Estimation de sa magnitude :
Bien que sa luminosité intrinsèque soit énorme, il n’est pas question de la voir à l’oeil nu ! Elle a été relevée avec une magnitude de 10,5 pendant la première semaine de février, et a continué avec une magnitude 12 jusqu’au 5 mars. Un télescope ou une lunette sont donc indispensables pour l’observer. Pour estimer sa magnitude apparente, nous avons appliqué les scripts “ImageSolver” et “AnnotateImage” de Pixinsight à la photo présentée (voir à ce sujet l’article précédent : caractérisation des objets contenus dans une photographie de ciel nocturne). Les résultats sont affichés sur le cliché ci-dessous. Cliquer dessus pour passer en résolution supérieure.

SN2014Jannoteehr Le champ est orienté (nord dans la direction des lignes jaunes presque verticales) et toutes les étoiles qu’il contient sont repérées et évaluées. Sauf SN 2014J, bien sûr, puisqu’elle n’est encore listée dans aucun catalogue. On peut constater que la luminosité de la supernova se situe entre l’étoile la plus brillante (en dessous à droite) de magnitude = 9,041, et celle à gauche sur une même horizontale de magnitude 11.182. La magnitude de SN 2014J peut donc être estimée autour de 10,5 sur ce cliché. Sa luminosité va décroître au fil des jours, mais il devrait encore être possible de la photographier durant quelques semaines.

Date de sa naissance :

La date du 15 janvier 2014 de la découverte de SN 2014J dans le domaine des ondes visibles ne veut pas dire qu’elle a explosé ce jour-là… Pour en savoir plus, il faut reprendre les publications d’observations antérieures dans les autres domaines de rayonnement : ultra-violet, rayons X, infra-rouge proche et lointain, et aussi les ondes radio…
C’est ainsi qu’Andreas Brunthaler et son équipe du MaxPlanck Institut für Radioastronomie en Allemagne, en fouillant dans les archives d’observations du réseau d’antennes radio de 25m du Very Large Array (VLA) au Nouveau-Mexique, trouvent l’enregistrement, au début de l’année 2008, d’une soudaine et puissante émission radio en provenance de M82. Jusqu’à mai 2008, cette dernière éclipsera complètement l’émission radio de la galaxie elle-même.

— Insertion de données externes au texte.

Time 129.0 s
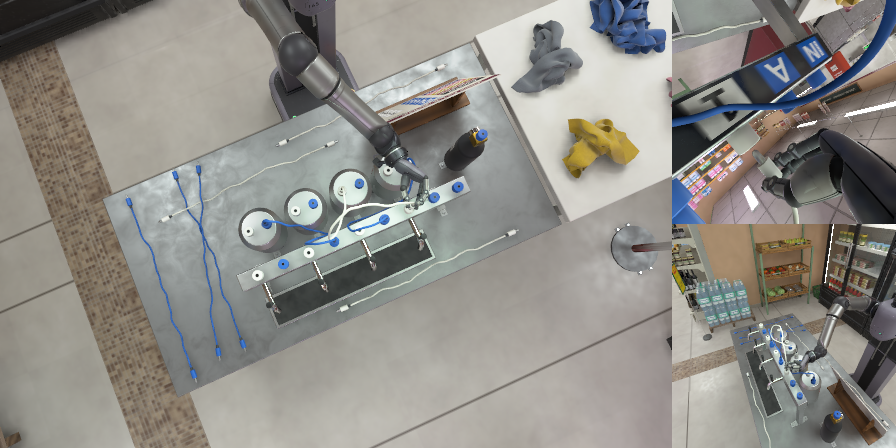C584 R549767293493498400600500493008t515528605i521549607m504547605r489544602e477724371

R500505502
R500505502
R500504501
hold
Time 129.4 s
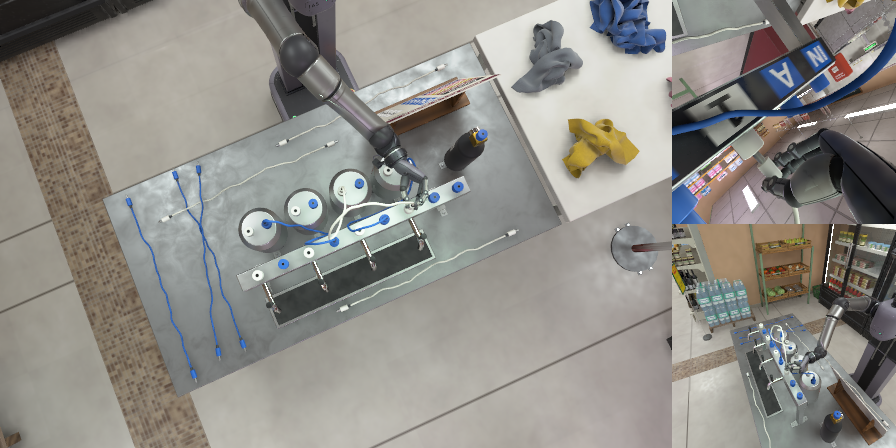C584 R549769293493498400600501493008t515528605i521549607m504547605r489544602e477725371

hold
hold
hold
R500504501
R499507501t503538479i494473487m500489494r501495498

Probablement, l’émission d’une supernova !
Pour appuyer leur hypothèse, ils examinèrent les observations réalisées en rayonnement X et ultra-violet durant la même époque, mais aucune trace d’un tel évènement de cette importance ne leur apparut…
Poursuivant leurs investigations avec le VLBI, un réseau interférométrique étendu sur toute notre planète, ils mirent en évidence une structure radio en expansion à 4% de la vitesse de la lumière, tout proche du centre de M82 et typique d’une explosion d’étoile massive en supernova.
Grâce à cette observation précise, la date de l’événement a pu être établie à fin janvier/début février 2008. La formidable quantité de poussières qui s’est accumulée dans cette région de la galaxie M82 au lendemain de l’explosion a bloqué toute la lumière “visible” depuis les rayons X jusqu’à l’infra-rouge, mais pas les ondes radio. C’est cet écran opaque aux rayonnements “lumineux” qui a empêché amateurs et professionnels d’assister “en direct” à un fabuleux spectacle.
Détail important : l’instant réel de l’explosion doit être retardé du temps que met la lumière pour parcourir l’énorme distance séparant la galaxie M82 de la nôtre, soit 11,5 millions d’années environ. Sur Terre, nous assistons donc à un évènement-spectacle qui s’est produit il y a quelques 11,5 millions d’années…

Nature de SN2014 J :
Depuis sa découverte, de nombreux télescopes sont braqués sur elle pour l’analyser complètement avec sa disparition. L’observation de son spectre a révélé qu’elle était une supernova du type Ia : absence d’hydrogène et présence de silicium, et le décalage Doppler de ses raies indique que ses débris continuent de s’éloigner d’elle à une vitesse de 20 000 km/s, soit près de 10% de la vitesse de la lumière !
Les supernovas de type Ia résultent de l’explosion totale d’une naine blanche (étoile très dense dont la masse, comparable à celle du Soleil, est contenue dans un volume égal à celui de la Terre) selon deux scénarios différents :
Dans le premier, une naine blanche attire à elle une étoile normale, la fait orbiter et lui arrache des fragments de matière tout au long de sa course. Sa taille augmente inexorablement jusqu’à l’explosion !
Dans le second, l’explosion a lieu quand deux naines blanches en système binaire à cause de la gravité, tournent l’une autour de l’autre jusqu’à leur collision.
Dans ces deux cas, l’explosion génère une “coquille” surchauffée de plasma qui s’éloigne dans l’espace à plusieurs milliers de km/h. Les éléments radioactifs formés pendant l’explosion maintiennent la coquille chaude pendant son expansion. La relation entre la taille de la coquille, sa transparence et sa chaleur radioactive détermine le moment de sa plus grande magnitude.

Observation de supernovas célèbres :
L’observation en direct d’une telle explosion cataclysmique est un évènement rarissime à l’échelle de notre vie humaine et de notre cosmos local : il y a en effet très peu de supernovas dans notre galaxie.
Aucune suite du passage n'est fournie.